If symptoms becomes severe, seems to be getting worse, or does not seem to subside, it is best to seek medical attention to avoid complications. Abnormal symptoms include:

  • Severe bleeding for 12 straight hours and soaking two large pads within an hour
  • Passing clots larger in size than a golf ball
  • Signs of infection
  • Severe belly pain
  • High fever of 38 degrees C or higher
  • Vomiting for 4 to 6 hours
  • Rapid heartbeat
  • Sudden swelling of the belly
  • Swelling, pain, and redness in the genitals
  • Absence of menstrual period six weeks following the abortion
  • Signs of depression

Signs of infection may include:

  • Dizziness
  • Headaches
  • Muscle aches
  • General feeling of being unwell

Between medical abortion and surgical abortion, the latter is considered as less risky. While medical abortion exposes the patient to the risk of severe infection, this does not apply to the surgical process because the procedure will be done in a surgical setting.

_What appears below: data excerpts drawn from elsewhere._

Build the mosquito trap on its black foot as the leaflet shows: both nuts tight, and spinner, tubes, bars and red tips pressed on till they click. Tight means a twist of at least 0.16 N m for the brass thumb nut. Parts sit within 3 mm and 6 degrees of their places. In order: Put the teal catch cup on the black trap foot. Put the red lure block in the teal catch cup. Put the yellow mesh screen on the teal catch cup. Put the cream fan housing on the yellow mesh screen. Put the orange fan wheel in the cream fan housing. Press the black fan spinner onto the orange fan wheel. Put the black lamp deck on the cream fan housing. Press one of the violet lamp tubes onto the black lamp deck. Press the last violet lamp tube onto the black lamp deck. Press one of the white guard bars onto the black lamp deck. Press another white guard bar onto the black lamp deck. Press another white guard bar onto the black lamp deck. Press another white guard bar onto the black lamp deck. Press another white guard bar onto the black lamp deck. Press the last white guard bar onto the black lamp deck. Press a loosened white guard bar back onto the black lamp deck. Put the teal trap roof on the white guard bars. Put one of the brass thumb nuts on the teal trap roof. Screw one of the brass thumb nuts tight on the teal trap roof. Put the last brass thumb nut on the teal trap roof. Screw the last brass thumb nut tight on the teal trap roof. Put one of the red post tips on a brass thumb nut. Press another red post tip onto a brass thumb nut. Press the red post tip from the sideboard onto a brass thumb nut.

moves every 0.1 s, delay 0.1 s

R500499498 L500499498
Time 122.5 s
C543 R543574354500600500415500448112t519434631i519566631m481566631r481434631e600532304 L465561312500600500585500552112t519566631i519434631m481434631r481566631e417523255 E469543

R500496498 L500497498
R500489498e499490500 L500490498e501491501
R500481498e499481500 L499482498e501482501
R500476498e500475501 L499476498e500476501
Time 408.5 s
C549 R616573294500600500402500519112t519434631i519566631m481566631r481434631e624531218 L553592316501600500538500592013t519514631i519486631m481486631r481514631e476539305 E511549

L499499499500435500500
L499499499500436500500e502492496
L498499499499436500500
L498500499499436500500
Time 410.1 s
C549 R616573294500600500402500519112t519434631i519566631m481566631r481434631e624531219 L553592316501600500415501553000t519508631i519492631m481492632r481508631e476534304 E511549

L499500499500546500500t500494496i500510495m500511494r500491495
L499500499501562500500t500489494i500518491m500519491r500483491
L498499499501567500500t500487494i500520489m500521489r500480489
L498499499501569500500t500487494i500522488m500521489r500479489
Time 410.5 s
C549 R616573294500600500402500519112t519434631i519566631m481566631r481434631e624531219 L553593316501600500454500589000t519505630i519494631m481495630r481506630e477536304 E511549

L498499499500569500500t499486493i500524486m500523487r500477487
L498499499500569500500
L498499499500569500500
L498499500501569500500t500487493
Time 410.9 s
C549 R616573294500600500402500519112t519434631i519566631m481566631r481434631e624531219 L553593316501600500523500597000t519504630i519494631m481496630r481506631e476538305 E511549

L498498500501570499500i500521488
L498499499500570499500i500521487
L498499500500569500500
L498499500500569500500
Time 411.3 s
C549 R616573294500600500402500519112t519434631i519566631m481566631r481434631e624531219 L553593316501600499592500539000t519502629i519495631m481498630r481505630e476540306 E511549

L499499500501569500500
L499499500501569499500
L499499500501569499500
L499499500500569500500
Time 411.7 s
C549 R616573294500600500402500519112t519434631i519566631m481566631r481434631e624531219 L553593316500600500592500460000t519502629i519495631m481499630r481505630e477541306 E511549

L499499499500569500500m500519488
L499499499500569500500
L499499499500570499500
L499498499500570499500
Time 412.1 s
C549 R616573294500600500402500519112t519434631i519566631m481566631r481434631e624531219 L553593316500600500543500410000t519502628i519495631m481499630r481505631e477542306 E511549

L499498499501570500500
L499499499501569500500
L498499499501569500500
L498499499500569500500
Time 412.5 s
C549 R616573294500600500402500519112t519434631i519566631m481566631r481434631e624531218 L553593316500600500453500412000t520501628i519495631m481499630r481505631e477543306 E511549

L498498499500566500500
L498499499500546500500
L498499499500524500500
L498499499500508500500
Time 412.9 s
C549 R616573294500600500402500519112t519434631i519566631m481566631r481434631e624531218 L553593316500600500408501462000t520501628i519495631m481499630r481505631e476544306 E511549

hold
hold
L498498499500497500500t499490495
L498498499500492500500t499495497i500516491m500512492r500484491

If, however, medical abortion is performed and it was unsuccessful, a surgical abortion can be done to complete the process. This often becomes necessary because an unsuccessful medical abortion heightens the patient’s risk of:

  • Infection
  • Losing a lot of blood
  • Fetal birth defects

In very rare cases, abortion may lead to death, but the risk is less than 1 out of 100,000 for surgical abortion. This risk is slightly higher for medical abortion.

  • Annas GJ, Elias S. Legal and ethical issues in obstetric practice. In: Gabbe SG, Niebyl JR, Simpson JL, eds. Obstetrics: Normal and Problem Pregnancies. 6th ed. Philadelphia, PA: Elsevier Saunders; 2012:chap 54.

  • Jensen JT, Mishell Jr. DR. Family planning: contraception, sterilization, and pregnancy termination. In: Lentz GM, Lobo RA, Gershenson DM, Katz VL, eds. Comprehensive Gynecology. 6th ed. Philadelphia, PA: Elsevier Mosby; 2012:chap 13.